И он оборвал ее крик муки и бессилия – положил трубку, переводя дыхание. «За что она может так ненавидеть меня?» Он подождал у телефона, с осторожностью заглядывая на сына через плечо. А Митя уже не сидел в кресле, развернув на коленях книгу. Он неслышно стоял за спиной отца, бледный, дрожащий, жевал губы, его глаза раздвинулись страхом, это был снова тот больной, издерганный мальчик, которого застал Дроздов, войдя в квартиру.

– Ты говорил с ней, папа? – шепотом спросил Митя и захлебнулся слезами. – Папа, не отпускай меня! – просяще вцепился он обеими руками в халат отца. – Ну, пожалуйста! Пожалуйста! Я не пойду к ней! Я умру там. Я умру!.. Ты ведь не хочешь, чтоб я умер?

Требовательно затрещал телефон. Дроздов приподнял и бросил трубку, ожидая этот вторичный звонок, затем подошел к сыну, взял его на руки, с исступленной жалостью прижал к себе, говоря надтреснутым голосом:

– Что-нибудь придумаем, сын, что-нибудь сообразим.

– Папа! – задыхаясь и кашляя, крикнул Митя. – Не предавай меня, не предавай! Папа, я боюсь, ты предашь меня!..
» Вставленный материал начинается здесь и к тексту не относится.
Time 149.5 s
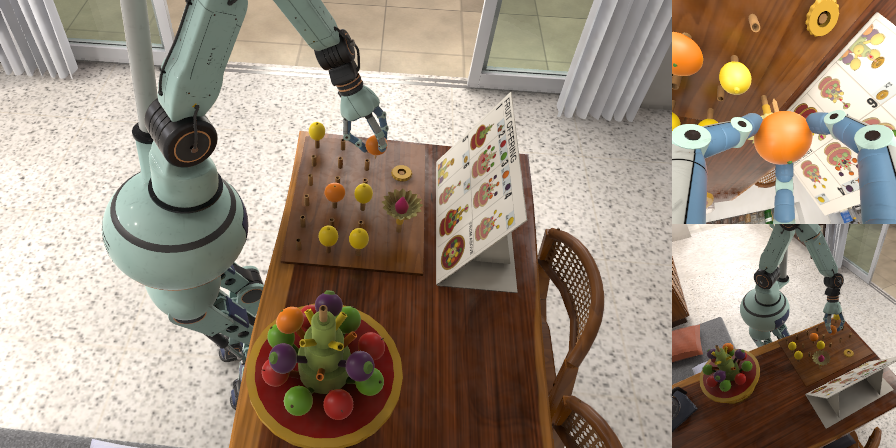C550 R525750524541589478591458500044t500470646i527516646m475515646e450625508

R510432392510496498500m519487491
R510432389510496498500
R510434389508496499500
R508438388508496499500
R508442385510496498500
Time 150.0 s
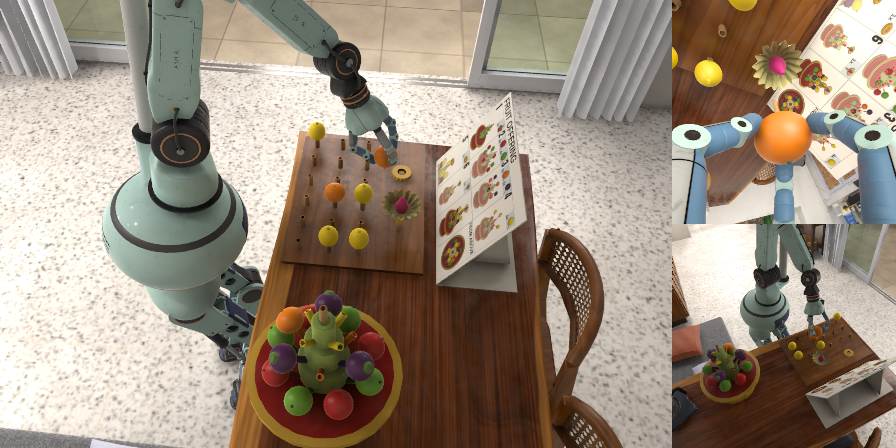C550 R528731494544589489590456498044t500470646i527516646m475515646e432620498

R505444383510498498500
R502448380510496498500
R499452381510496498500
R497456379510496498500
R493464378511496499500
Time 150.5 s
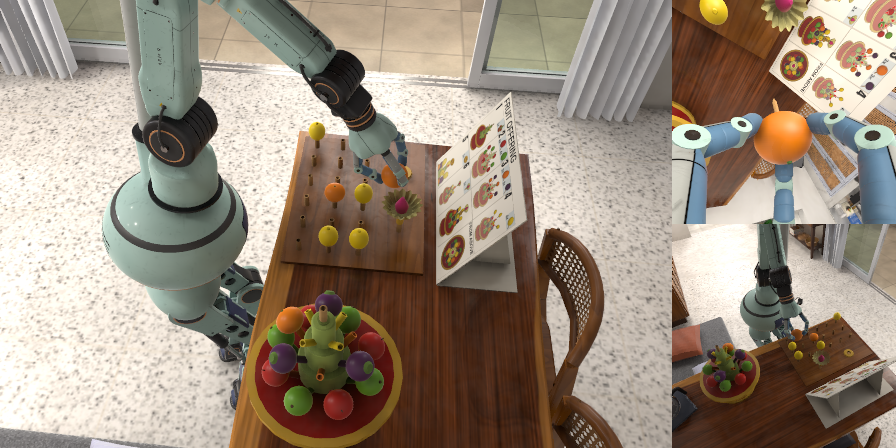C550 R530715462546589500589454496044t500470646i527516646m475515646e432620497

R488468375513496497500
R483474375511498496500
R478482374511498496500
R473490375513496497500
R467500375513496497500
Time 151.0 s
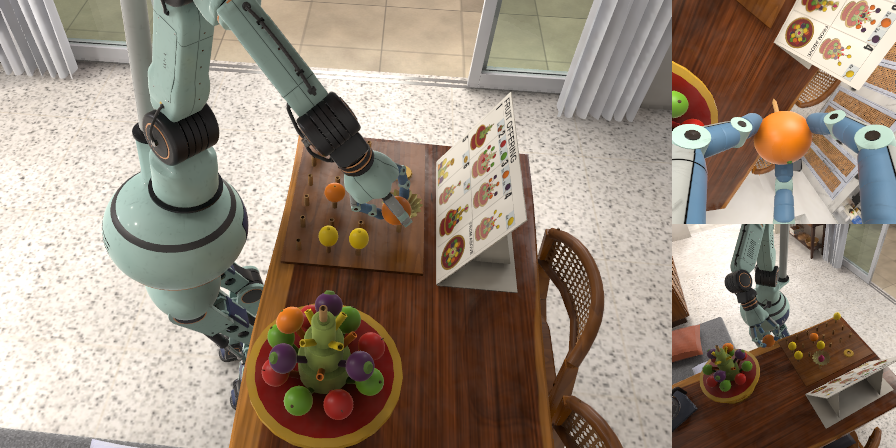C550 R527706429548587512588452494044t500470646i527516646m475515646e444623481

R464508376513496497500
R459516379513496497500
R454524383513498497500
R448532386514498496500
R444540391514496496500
Телефон на столе трещал беспрерывно.

Глава двадцать пятая

Когда он вошел во двор, дом был сплошь темен, мертв, от первого до последнего этажа не светилось ни одного окна, стекла отливали нефтяной чернотой, двери мрачных подъездов не были видны, перед ними беловато зияли рваные пробоины снега. С вечера не было электричества, не работал лифт, молчали дверные звонки, и там, в черном провале подъезда, на непроглядных лестничных площадках, на поворотах перед пролетами трое людей в куртках изготовленно тайно поджидали его…

«На каком этаже они встретят и убьют меня? – с тошнотным предчувствием соображал он, отчетливо помня, как перед самым домом трое в куртках пересекли дорогу наискосок, прошли мимо, жестко скрипя снегом, опахнув запахом кислоты, и почудилось: у крайнего из-под вязаной лыжной шапки мраморным неживым блеском скользнули белки. „И как все это произойдет?“ – остро возникало в его сознании, и он, медля, лег спиной в сугроб метрах в пятидесяти от подъезда.

«Еще минутку, господин палач…» – послышался сбоку неискренний ласковый голос, и кто-то рядом, лежа в снегу, придвинулся к нему вплотную, под его защиту, и он увидел бледное Митино лицо с закрытыми глазами и горько поразился тому, что Митя произносил слова Валерии и был сейчас, оказывается, здесь, с ним в сугробе, а не там, на шестом этаже, в этом мертвом, устрашающе тихом, без единого просвета, доме, куда первыми вошли те трое, следившие за ним. Он позвал: «Митя», но ответа не последовало, никто не лежал рядом с ним: привиделось.

«Так как это все произойдет? Ножом? Кастетом?.. Но мне некуда идти, и я не могу оставить Митю одного в пустой квартире в темном доме. Если он откроет дверь, они могут сделать с ним страшное… Кто их послал?»

Он сквозь зубы произнес: «кончено» – и выбрался из сугроба, натягивая плотнее кожаные перчатки, чувствуя, что они оттуда, из-за черных стекол выбранной ими для наблюдения лестничной площадки, смотрят на него, следят за каждым его движением, видимо, не понимая, зачем он некоторое время лежал в сугробе.